Moreover, the government’s real aim in at least one such bid-proof case – that of utility GDF-Suez – was to sell part of its 33% holdings without losing influence, not to add more takeover protection.
The government has declared it wants to ease its debt load by selling off 5-10 billion euros’ worth of state holdings.
French cement group Lafarge, which has both double voting and dominant shareholders, is about to be acquired by Holcim of Switzerland.
Club Med, bought last year by China’s Fosun, and Steria, acquired in an all-French deal by Sopra, also had double voting rights.

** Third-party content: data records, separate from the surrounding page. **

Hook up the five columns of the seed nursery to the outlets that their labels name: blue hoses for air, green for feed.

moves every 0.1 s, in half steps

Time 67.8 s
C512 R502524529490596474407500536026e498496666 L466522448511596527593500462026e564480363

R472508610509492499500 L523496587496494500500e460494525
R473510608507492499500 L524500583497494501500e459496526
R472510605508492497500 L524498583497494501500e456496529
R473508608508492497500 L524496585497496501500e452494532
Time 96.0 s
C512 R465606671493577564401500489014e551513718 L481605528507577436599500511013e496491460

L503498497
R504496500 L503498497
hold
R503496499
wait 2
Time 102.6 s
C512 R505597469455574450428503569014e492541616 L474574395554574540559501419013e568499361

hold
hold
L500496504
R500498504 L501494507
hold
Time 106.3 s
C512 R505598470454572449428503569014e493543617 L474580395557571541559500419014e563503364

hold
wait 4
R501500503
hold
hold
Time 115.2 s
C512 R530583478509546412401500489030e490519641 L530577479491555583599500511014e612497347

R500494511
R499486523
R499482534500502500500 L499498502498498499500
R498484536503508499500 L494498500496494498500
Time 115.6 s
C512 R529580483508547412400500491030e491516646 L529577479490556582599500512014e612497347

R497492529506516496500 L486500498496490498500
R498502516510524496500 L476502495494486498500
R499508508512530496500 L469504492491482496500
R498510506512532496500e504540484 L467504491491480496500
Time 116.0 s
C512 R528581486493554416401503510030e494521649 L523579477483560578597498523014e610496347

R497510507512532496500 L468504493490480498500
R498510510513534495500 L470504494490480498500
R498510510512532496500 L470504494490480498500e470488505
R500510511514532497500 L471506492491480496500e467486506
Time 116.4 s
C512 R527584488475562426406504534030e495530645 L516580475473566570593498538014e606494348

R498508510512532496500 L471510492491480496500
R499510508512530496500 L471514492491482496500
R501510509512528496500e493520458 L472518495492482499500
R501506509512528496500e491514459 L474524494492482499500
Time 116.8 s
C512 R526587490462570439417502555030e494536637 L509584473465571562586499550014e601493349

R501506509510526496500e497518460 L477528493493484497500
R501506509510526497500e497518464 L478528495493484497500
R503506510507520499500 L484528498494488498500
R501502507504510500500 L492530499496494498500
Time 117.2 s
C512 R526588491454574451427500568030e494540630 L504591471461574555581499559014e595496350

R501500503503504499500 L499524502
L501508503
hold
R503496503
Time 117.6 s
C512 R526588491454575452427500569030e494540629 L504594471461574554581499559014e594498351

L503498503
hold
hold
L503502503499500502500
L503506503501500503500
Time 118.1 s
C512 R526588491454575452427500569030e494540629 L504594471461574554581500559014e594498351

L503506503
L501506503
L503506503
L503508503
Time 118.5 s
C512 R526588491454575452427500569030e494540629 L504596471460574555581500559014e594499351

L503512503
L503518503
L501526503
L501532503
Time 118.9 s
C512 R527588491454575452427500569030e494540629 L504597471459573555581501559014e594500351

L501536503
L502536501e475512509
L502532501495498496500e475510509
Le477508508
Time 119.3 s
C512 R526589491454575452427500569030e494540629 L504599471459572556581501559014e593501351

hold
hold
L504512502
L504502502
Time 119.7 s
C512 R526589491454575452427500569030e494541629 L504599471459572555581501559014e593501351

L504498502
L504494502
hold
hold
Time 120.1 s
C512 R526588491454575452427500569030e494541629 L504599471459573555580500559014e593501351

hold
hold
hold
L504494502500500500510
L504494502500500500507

“The law will crystallise some positions and it might render some transactions harder to achieve, but ... the 2014 transactions figures that relate to companies that had double voting rights in place show that this did not hold true at least for the most recent months,” said David Revcolevschi of international law firm Paul Hastings.
For him, a recovering market, weakening euro and the presence of industry consolidation candidates are the main drivers for international interest this year.
Traders in Paris say possible takeover targets include Vallourec and CGG in the energy sector and pharma players Genfit and Innate Pharma.
On broader protectionism issues in strategic industries, Revcolevschi added, “I don’t think this (in France) is really different from what you would have in the U.S.”